Utilizing spin currents from the dual surfaces of a heavy metal Pt layer for simultaneous spin-torque switching in FeTb/Pt/FeTb trilayers

Abstract

The spin–orbit torques (SOTs) induced by spin currents in the heavy metal/ferromagnet (HM/FM) bilayer are of great importance for enabling nonvolatile, low power consumption spintronics. In the standard HM/FM bilayers, only the spin current at the interface is employed for implementing SOTs. Another part of the spin current with the opposite spin polarization, which is generated at the opposite side of the HM layer, is supposably not put into action.

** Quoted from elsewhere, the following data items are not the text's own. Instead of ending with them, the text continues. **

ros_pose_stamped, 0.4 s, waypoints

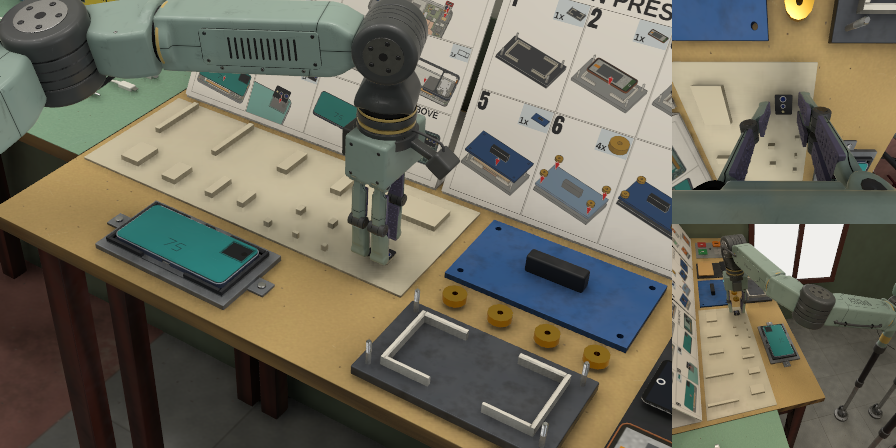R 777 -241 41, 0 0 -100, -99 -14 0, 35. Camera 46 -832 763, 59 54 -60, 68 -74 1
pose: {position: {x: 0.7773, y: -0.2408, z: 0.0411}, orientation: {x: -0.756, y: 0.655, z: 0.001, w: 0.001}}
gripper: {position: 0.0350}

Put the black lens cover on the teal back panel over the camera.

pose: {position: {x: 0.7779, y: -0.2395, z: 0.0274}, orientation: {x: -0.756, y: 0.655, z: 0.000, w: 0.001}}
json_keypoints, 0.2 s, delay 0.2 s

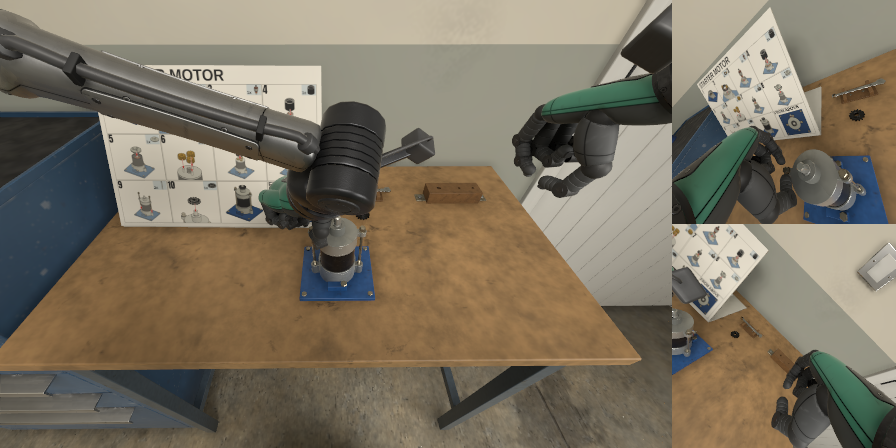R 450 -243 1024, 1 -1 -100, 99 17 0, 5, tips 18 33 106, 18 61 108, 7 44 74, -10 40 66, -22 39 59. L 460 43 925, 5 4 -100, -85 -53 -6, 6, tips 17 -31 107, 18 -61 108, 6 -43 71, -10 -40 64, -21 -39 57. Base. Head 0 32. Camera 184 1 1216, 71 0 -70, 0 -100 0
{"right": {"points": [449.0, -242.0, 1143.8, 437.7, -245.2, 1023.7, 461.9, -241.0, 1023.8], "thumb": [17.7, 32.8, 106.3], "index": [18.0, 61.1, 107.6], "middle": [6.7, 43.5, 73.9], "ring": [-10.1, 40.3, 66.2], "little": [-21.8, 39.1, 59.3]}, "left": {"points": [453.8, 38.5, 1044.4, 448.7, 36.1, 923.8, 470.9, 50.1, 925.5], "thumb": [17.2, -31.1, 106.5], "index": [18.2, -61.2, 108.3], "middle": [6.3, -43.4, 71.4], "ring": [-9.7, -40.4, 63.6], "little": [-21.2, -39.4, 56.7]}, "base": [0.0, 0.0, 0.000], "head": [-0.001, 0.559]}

Here, we will show the experimental feasibility of utilizing spin currents from the dual surfaces of the HM Pt layer. In particular, through synthesizing perpendicularly magnetized Fe1−x1Tbx1/Pt/Fe1−x2Tbx2 trilayers, we demonstrate that spin currents at the dual surfaces of the Pt layer can be simultaneously used to deterministically switch the perpendicular magnetization vectors of the neighboring Fe1-xTbx layers, through the current-induced SOTs. Based on the second harmonic measurement, we further quantify the enhanced efficiency of the current-induced SOTs. A three-dimensional spintronic device that can host an exponentially increased magnetization states is also demonstrated. Our results could be important for enabling more energy efficient spin-orbitronics that could be used in multistate memory and spin logic devices.